Последний раз, и тяжело, Михаил Константинов был ранен на реке Нейсе, когда был уже виден конец войны. Его увезли с раздробленной левой ногой в тыловой госпиталь. Если бы у Константинова были где-нибудь родные или близкие люди, очень может быть, что Соловаров никогда бы больше и не услышал о нем. Иной раз он вспоминал бы о товарище, как вспоминал о многих других людях, с которыми приходилось делить и горе, и радости. Но у Константинова не было близких. И он написал письмо Соловарову в роту.
Бывают слова, от которых переворачивается сердце и долго в нем таится боль. Такими словами Михаил описал свое горе. Нога у него осталась, но вряд ли будет он когда-нибудь наступать на нее, щупать босыми пальцами колкие весенние травы, ходить по стерне после жнивья. Пуще всего хотелось Михаилу, чтобы в последние дни войны товарищи отплатили немцам за его кровь и раны. И по тому, какими словами написано было письмо, понял Соловаров, что трудно живется молодому его приятелю.
После расформирования части Соловаров сделал крюк в двести километров и заехал в госпиталь, где выздоравливал Михаил. И уговорил его поехать на Урал, где есть дом, в котором он никому не будет в тягость, где найдется работа по силам больному человеку, где сам воздух лечит людей, а горы заставляют забывать все, что заслоняет горизонт, что туманит глаза. Так лег их путь через всю страну и приблизился к дому…
— Билеты будут, Константиныч, — нарочито беспечным голосом сказал Соловаров. — Пароход отвалит через час, так что на нем и пообедаем. Там для демобилизованных особый буфет есть и даже по сто граммов выдают.
Константинов медленно обернулся к товарищу. На солнце лицо его казалось еще более бледным и тонким. Оно было бы, пожалуй, красиво, если б не тени по углам губ, если бы не застывшая, словно навек, гримаса страдания и обиды. Он посмотрел прямо в глаза Соловарову и сердито сказал:
— Какого черта, Тимофей, ты все время так говоришь, будто подрядился утешать меня? И слова просто не скажешь!
Соловаров смотрел на него, опешив от неожиданности. Михаил выдавил на тонких бескровных губах подобие улыбки, потом снова нахмурился, словно ему было трудно удерживать эту улыбку.

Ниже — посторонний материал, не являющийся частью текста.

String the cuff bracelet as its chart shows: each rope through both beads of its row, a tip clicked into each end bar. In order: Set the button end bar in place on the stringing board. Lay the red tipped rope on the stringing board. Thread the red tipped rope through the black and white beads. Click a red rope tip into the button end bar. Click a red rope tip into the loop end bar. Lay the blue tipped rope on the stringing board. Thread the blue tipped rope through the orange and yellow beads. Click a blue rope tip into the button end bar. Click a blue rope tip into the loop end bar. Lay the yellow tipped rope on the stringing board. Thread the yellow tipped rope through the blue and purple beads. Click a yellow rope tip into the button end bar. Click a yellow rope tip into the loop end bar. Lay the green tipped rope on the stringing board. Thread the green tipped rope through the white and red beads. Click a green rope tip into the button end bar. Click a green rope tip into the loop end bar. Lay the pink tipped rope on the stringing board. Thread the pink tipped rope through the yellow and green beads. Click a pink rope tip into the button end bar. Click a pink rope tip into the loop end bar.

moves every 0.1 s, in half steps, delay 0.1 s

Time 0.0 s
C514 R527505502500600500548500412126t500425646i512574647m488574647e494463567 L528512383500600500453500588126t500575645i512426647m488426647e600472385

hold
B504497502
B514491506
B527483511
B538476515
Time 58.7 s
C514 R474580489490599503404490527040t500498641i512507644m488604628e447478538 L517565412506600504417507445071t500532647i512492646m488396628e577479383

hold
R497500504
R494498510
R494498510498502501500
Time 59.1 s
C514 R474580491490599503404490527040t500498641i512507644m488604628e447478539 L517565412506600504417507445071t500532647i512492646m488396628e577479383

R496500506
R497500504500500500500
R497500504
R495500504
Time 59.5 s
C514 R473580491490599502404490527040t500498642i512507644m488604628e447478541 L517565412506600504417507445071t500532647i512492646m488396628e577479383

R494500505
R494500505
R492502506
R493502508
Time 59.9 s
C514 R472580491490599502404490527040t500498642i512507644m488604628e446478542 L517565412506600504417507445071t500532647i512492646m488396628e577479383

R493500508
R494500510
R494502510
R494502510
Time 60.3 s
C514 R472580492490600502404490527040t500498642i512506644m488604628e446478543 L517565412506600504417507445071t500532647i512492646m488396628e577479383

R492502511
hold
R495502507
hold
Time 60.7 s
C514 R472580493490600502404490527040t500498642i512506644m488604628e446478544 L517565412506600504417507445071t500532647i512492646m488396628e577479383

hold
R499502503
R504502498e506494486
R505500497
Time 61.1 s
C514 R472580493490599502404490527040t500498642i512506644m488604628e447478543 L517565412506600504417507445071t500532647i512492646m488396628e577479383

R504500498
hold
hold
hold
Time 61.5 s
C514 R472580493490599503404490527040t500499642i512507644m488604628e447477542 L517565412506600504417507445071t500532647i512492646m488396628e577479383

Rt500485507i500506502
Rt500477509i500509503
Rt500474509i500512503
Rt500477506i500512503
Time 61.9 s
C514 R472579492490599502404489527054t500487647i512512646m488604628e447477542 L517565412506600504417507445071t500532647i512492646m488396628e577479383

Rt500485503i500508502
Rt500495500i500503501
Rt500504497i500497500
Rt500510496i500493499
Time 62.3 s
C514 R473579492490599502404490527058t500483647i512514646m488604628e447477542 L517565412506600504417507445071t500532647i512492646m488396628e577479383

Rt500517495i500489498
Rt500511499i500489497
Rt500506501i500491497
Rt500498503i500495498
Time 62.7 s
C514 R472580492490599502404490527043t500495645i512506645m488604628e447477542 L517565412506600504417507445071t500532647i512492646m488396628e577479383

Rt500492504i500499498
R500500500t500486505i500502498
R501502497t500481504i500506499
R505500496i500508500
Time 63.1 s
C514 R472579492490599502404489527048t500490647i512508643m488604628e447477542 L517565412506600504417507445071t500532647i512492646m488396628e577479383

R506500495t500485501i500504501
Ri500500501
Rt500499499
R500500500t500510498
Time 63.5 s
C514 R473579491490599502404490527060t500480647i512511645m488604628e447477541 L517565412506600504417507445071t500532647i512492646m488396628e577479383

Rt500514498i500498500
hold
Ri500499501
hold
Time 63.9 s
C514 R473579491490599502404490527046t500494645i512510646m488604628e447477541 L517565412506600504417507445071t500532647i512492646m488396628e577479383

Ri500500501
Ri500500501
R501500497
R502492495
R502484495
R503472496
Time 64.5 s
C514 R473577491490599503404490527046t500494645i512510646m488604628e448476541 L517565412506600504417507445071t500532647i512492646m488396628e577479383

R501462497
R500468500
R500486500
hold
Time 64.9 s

— Ну вот что, старик, я дальше не поеду… — тихо выговорил он, словно прочел то, о чем только что думал Соловаров. — И ты меня извини, и я на тебя серчать не стану. На войне была у нас дорога общая, а на миру пора расстаться. И не пяль ты на меня глаза, пожалуйста, я не продажный, смотреть не на что. Спасибо за заботу, обратно я и сам как-нибудь подамся…
Гулко пронесся над водой гудок парохода, словно ударялся о ее блестящее зеркало, подпрыгивал и снова касался воды, но уже более спокойным касанием. Соловаров молча поднял мешки, свой и товарища, подал Константинову костыли, потом сказал:
— Ну, двигай за мной, пароход сейчас пристанет…
— Да ты слышал меня или нет?
— Хватит, наслушался, — сурово ответил Соловаров.